Just to set the scene, Sam was in her mid 50s I'd say, or maybe just a hard lived 40s. She was slender, but not a hard body type. She looked a little worn around the edges, sort of tired. Maybe she hadn't slept well the night before. Her skin was very tanned, and wrinkly and she probably spent a lot of time at the beach. She wore her long blonde hair loose, hanging down her back and had on a blue bikini that was a little skimpy, a low rider, shall we say, that sat below a little tanned paunch of a belly. She had a loud, raspy whiskey voice that was not easily tuned out. From a distance she wasn't unattractive, but as Ed would tell me later, close up was a different story.


Sam looked quite attractive from a distance, but close up, not so much.

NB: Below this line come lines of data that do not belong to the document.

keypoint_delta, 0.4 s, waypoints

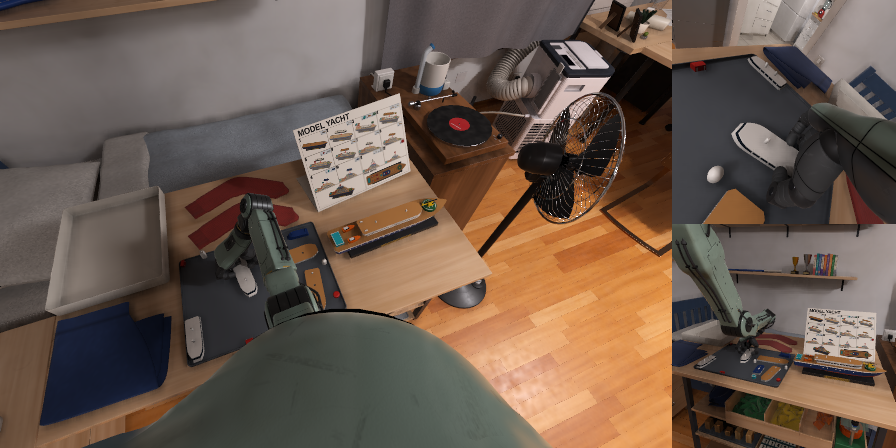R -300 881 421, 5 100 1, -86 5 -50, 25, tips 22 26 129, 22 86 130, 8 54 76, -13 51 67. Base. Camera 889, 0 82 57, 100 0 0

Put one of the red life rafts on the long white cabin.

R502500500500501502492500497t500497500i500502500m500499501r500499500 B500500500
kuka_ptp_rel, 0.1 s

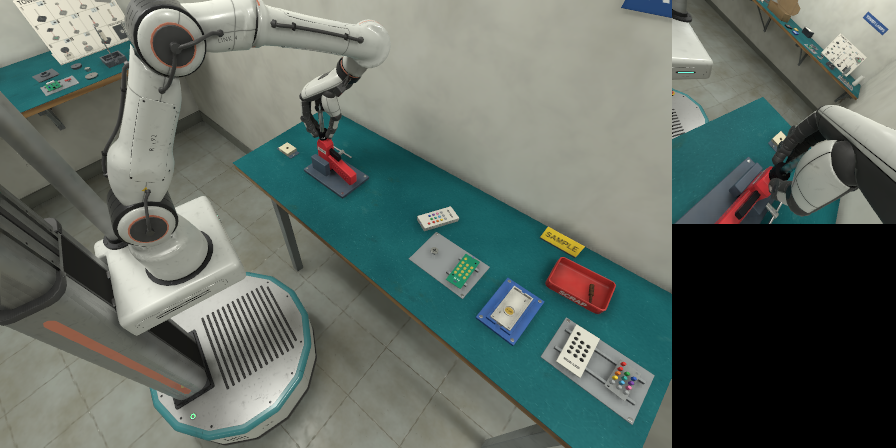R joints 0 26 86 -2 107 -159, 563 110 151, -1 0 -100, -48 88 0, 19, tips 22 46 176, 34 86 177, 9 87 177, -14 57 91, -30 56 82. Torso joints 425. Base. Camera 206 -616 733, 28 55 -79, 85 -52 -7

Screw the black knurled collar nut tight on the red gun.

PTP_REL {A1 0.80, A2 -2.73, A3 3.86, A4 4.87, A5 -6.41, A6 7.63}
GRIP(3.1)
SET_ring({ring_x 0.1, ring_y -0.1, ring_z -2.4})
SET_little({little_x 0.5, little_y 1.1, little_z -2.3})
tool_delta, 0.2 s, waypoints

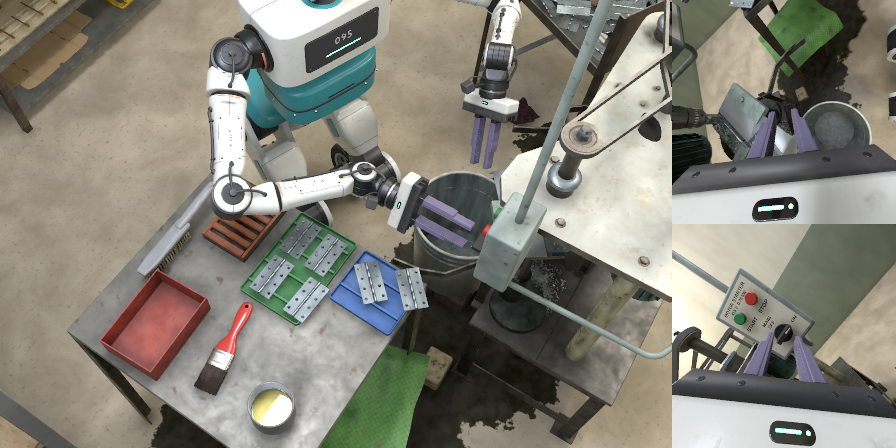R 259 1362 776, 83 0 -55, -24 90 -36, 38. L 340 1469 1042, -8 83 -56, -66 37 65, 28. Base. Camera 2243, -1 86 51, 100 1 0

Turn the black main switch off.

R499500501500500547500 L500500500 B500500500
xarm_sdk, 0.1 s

As Sandy and I chatted in our chairs by the water, from the corner of my eye I saw someone approaching. It was Sam. She was holding one handle of a cammo covered cooler while my husband held the other. She said to me "You don't mind if I borrow your husband for a few minutes do you?" What could I say? Ed just sort of shrugged his shoulders and smiled, helplessly. I turned to Sandy with a stunned look of disbelief and she and I burst out laughing. 

As Sam and Ed walked off toward some unknown spot down the beach, Ron came down and told us that after her gentleman friend left she went over to Ed and Ron and asked if they could help her carry her cooler to another spot down the beach. "It's just down by that yellow building" she said. Ron remained silent and didn't make eye contact with her. Ed, on the other hand, couldn't escape and became Sam's hero, helping out the damsel in distress.

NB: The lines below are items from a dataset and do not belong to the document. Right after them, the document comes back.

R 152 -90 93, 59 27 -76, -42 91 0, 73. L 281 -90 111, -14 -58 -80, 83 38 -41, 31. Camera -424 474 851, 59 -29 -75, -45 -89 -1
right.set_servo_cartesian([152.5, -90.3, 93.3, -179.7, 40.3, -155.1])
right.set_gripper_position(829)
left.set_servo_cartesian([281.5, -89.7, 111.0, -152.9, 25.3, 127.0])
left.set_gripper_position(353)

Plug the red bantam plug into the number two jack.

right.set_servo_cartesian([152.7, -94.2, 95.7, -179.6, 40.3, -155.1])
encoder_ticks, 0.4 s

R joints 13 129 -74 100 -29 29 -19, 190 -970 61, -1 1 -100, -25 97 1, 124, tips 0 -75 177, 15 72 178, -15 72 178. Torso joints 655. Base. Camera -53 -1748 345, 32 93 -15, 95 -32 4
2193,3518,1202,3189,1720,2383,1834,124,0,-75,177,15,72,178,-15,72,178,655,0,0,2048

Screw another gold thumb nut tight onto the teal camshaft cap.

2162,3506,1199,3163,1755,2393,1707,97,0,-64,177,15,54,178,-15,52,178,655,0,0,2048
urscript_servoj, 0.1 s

So, Sandy and I continued chatting and laughing about the whole situation, making up scenarios about where she was taking him. After about five minutes went by I said "I can't believe it, they are still walking!" Way off in the distance, we could see the two of them, connected by this cooler, making their way down the beach.  Another few minutes went by and we could still see them walking, cooler suspended between them. By now they were way, way down the beach almost out of sight. I think we watched them for 15 minutes before they were no longer in sight. The gentle waves rolled in and out, higher and higher on the sand, passing our chairs at times, as the tide came in and the sun rose higher in the sky. And still no Ed. 

The people who were sitting near us on the beach and had witnessed the whole thing, including Sam approaching the guys for help, were incredulous as well. "She just has no boundaries." I said. Sandy said "Who does that? Goes up to a perfect stranger and asks them to do something like that? She didn't take the hint when I had the newspaper right up in front of my face that I didn't want to be approached? I knew she was trouble as soon as she put her towel down. Why do you sit right next to the only other people on the beach? And then that other couple couldn't get away from her fast enough. Yes, that's a good way to put it. She has no boundaries!" One woman who had been swimming with  her little two year old and her parents, came out of the water and asked if there was any sign of him yet, and then turned to me on her way by and said "I think when your husband gets back, I will ask him if he'd be willing to watch my little girl for a while!" Of course we all started laughing, and then another woman on the beach called out saying "Oh yes do it! That would be awesome!" Then the woman with the little girl said to us "I asked my father what he would have done and he said  he would have said no. But my mother piped up and said, 'Oh, no he wouldn't!" Another woman said she asked her husband how he would have handled it. "He said he would have told her he was recovering from surgery." Poor Ed. He was just trying to be nice. But, no good deed goes unpunished, as they say. Ed was the talk of the whole beach. and not even there to enjoy it!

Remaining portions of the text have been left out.